Repenser la mobilité durable et l’aménagement du territoire à l’aune des transformations actuelles

Jeudi 26 Janvier 2017
Jean-Louis Guigou

Cet article reprend les éléments présentés par Jean-Louis Guigou, lors des Premières Assises de la mobilité durable (AMA) organisées au Maroc, par l’ONCF, le 3 novembre dernier.

 

1. Les facteurs de mobilité n’ont jamais été aussi forts.

 

« Toute civilisation est échange » affirme A. Malraux. Avec l’arrivée de l’économie numérique, on a longtemps cru que l’échange d’informations allait, ou pouvait, se réduire et se substituer à l’échange de biens et à la mobilité des personnes. Rien de tel ! Les raisons qui poussent à une mobilité des hommes et des biens n’ont jamais été aussi fortes, car les outils numériques facilitent l’accès à l’éducation, à la santé, aux loisirs, au sport, au travail, etc.

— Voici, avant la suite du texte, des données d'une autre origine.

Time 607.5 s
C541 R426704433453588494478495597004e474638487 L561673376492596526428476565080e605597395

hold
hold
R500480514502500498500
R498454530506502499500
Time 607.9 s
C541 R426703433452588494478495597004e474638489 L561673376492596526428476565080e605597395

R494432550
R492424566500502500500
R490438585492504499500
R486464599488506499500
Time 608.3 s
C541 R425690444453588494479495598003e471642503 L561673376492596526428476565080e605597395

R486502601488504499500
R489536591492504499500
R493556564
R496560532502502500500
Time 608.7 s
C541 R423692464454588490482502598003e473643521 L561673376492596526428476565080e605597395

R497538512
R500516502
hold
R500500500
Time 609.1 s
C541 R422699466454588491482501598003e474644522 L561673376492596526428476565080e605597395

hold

Voilà pourquoi devant cette « explosion » de la mobilité consécutive à la révolution digitale, les grands groupes « GAFA » (Google, Apple, Facebook, Amazon) se lancent, à partir de la Silicon Valley, à la conquête d’un nouveau marché : la mobilité autonome, avec des objets autogérés.

Devant cette offensive des « GAFA », les constructeurs automobiles (Renault, Peugeot, Volvo, etc.) réagissent et se lancent dans la conception de nouveaux usages de la mobilité. Dans une interview récente accordée à La Tribune, Carlos Tavares, Président du directoire de PSA part en croisade et affirment que « les constructeurs automobiles ont accumulé des décennies d'expérience, d'erreurs commises et corrigées, ils ont accumulé un savoir considérable que les Apple et Google n'ont pas1».  

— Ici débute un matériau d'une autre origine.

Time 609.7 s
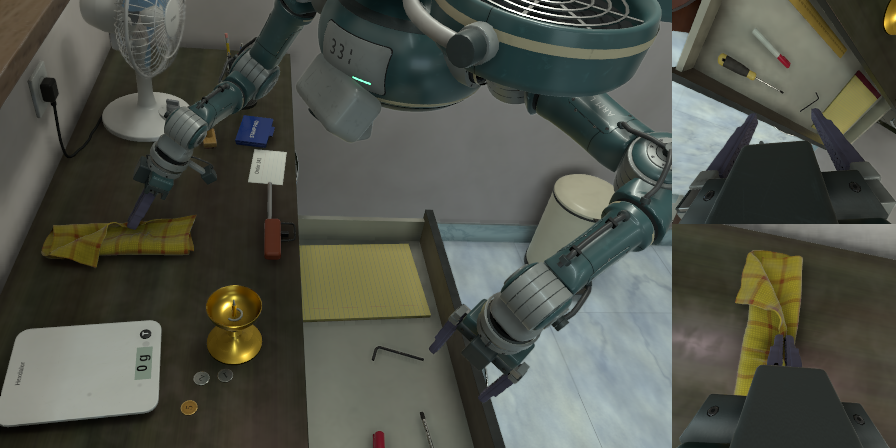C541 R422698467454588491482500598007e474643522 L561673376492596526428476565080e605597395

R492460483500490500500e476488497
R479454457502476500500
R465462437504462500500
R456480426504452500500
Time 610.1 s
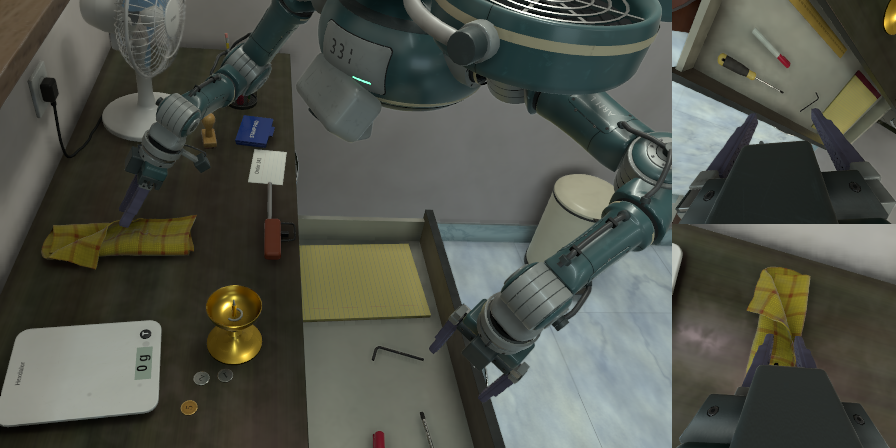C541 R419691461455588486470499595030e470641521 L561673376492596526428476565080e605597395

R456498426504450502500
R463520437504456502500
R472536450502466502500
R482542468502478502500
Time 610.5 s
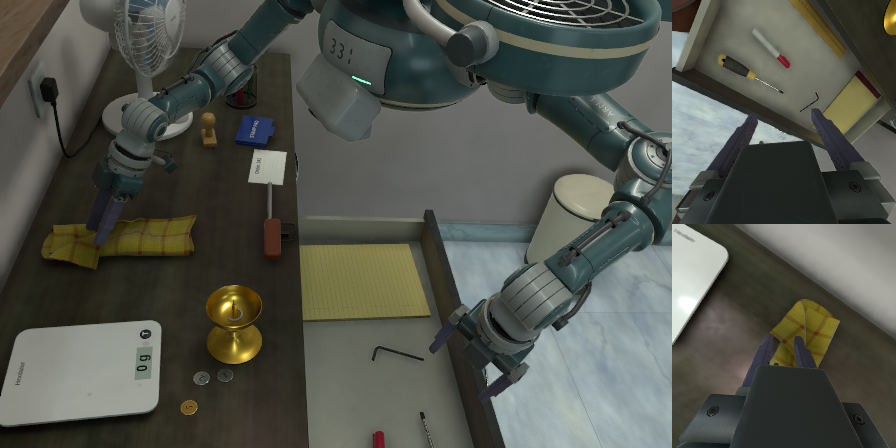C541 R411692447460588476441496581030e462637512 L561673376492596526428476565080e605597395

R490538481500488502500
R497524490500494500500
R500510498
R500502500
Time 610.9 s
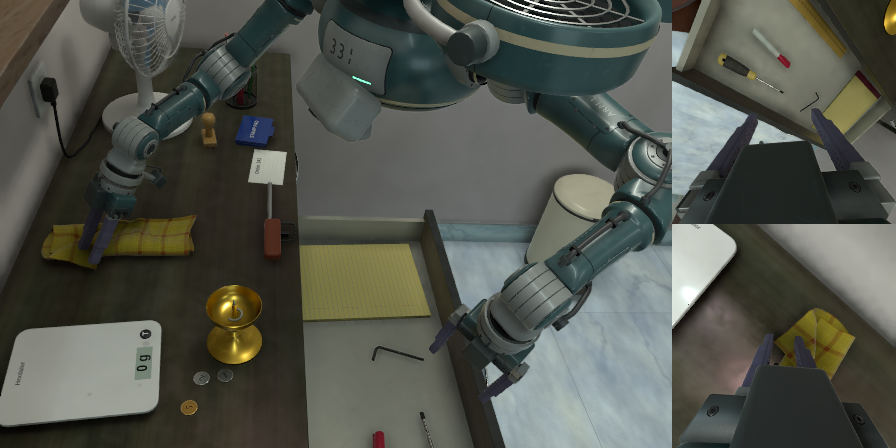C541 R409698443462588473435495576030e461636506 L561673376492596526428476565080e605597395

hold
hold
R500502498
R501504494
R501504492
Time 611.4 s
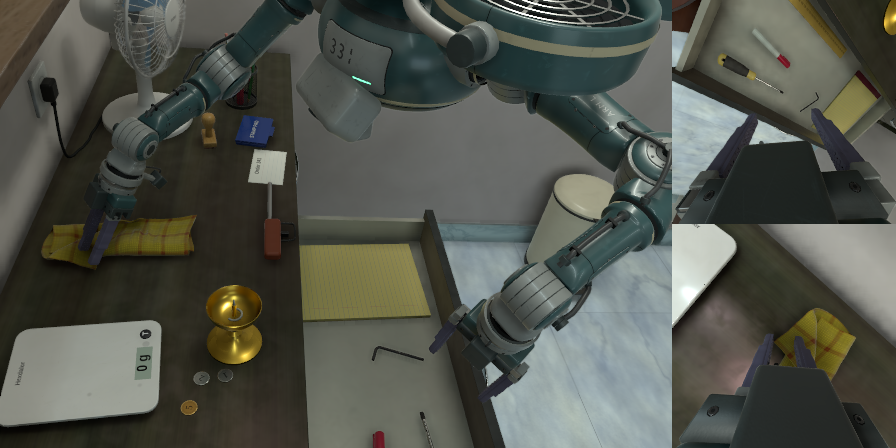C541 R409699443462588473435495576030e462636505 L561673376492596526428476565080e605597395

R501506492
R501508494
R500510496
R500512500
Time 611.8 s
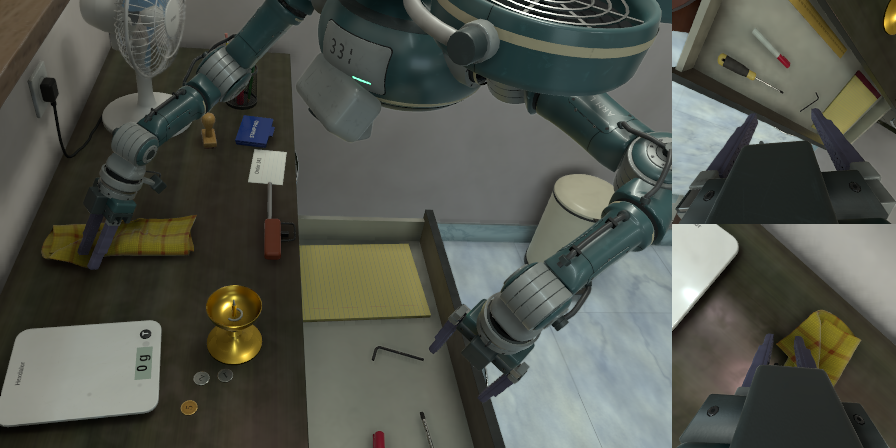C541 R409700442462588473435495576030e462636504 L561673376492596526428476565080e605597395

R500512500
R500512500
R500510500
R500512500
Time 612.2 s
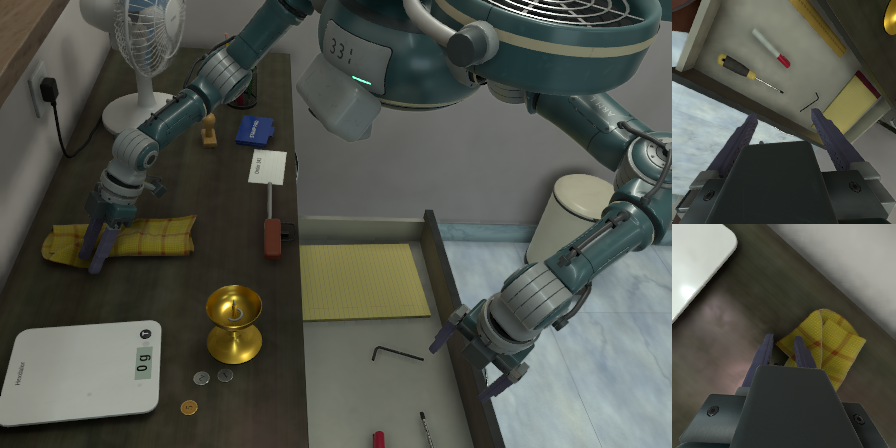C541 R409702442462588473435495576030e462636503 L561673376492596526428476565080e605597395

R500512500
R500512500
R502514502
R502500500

Une autre conséquence de ces besoins accrus en matière de mobilité concerne directement l’environnement. En France, par exemple, le secteur des transports a contribué en 2013 à hauteur de 27,6 % aux émissions de gaz à effet de serre (GES) françaises2 ; d’où l’intérêt majeur d’étudier et de promouvoir de nouveaux modèles de mobilité durables.

 

2. « La mobilité durable » est un concept multidimensionnel que la route et le rail revendiquent.

 

Tous les experts s’accordent sur les trois dimensions ou caractéristiques de la mobilité durable :

- La dimension sociale avec une attention portée sur le confort et la sécurité des voyageurs. Ceci implique un accès plus facile à la mobilité, des moyens de transports plus fréquents, avec un faible taux d’accidents, mais également l’accès à des services (espace « zen », internet, restauration, etc) ;

- La dimension économique ;

- La dimension écologique avec la prise en compte progressive de l’empreinte environnementale des choix en matière de transports, etc.

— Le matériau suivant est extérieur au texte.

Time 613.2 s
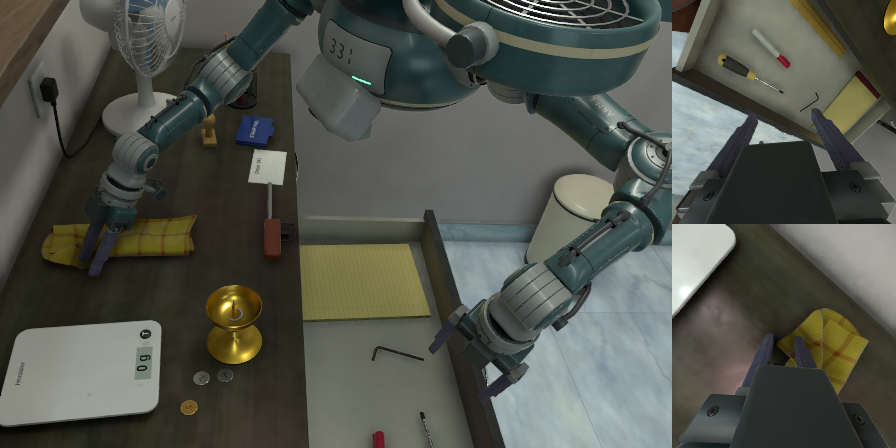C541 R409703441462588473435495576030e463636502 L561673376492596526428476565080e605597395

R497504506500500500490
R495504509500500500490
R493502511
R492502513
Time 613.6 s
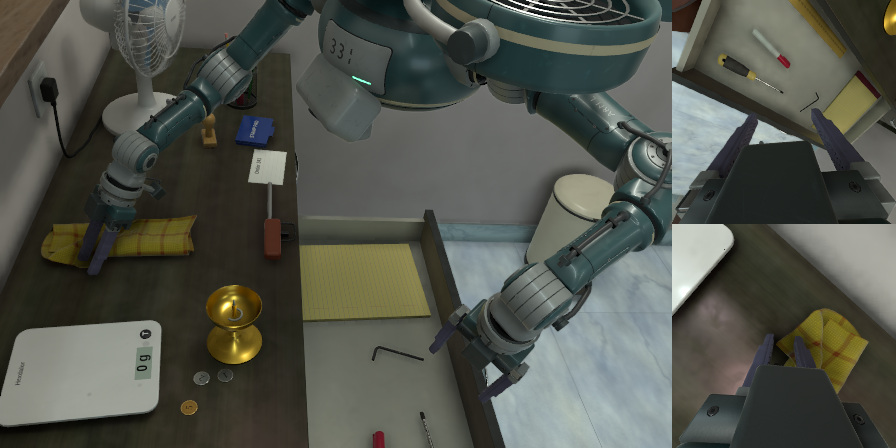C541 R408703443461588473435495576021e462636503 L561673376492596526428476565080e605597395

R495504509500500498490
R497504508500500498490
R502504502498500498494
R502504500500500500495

Or, qui du rail ou de la route peut offrir les solutions les plus innovantes en matière de mobilité durable ? La révolution digitale actuelle ravive en effet la concurrence entre le rail et la route, et permet à l’automobile d’énoncer des propositions tardives.

D’une part, les « GAFA » ont lancé le concept de mobilité autonome, avec des voitures semblables à des objets circulants robotisés, téléguidés et télécommandés. L’usage va prévaloir sur la propriété, puisqu’il y aura des gestionnaires de flottes automobiles qui loueront ces « objets » à titre individuel ou collectif. Ces véhicules roulants seront bourrés de capteurs, de récepteurs GPS, de robots, etc. Ces objets circulants seront disponibles dans un futur proche, à l’horizon 2020. Ils flatteront l’autonomie, la liberté, l’individualisme, mais ils seront élitistes et comporteront des risques en matière de sécurité.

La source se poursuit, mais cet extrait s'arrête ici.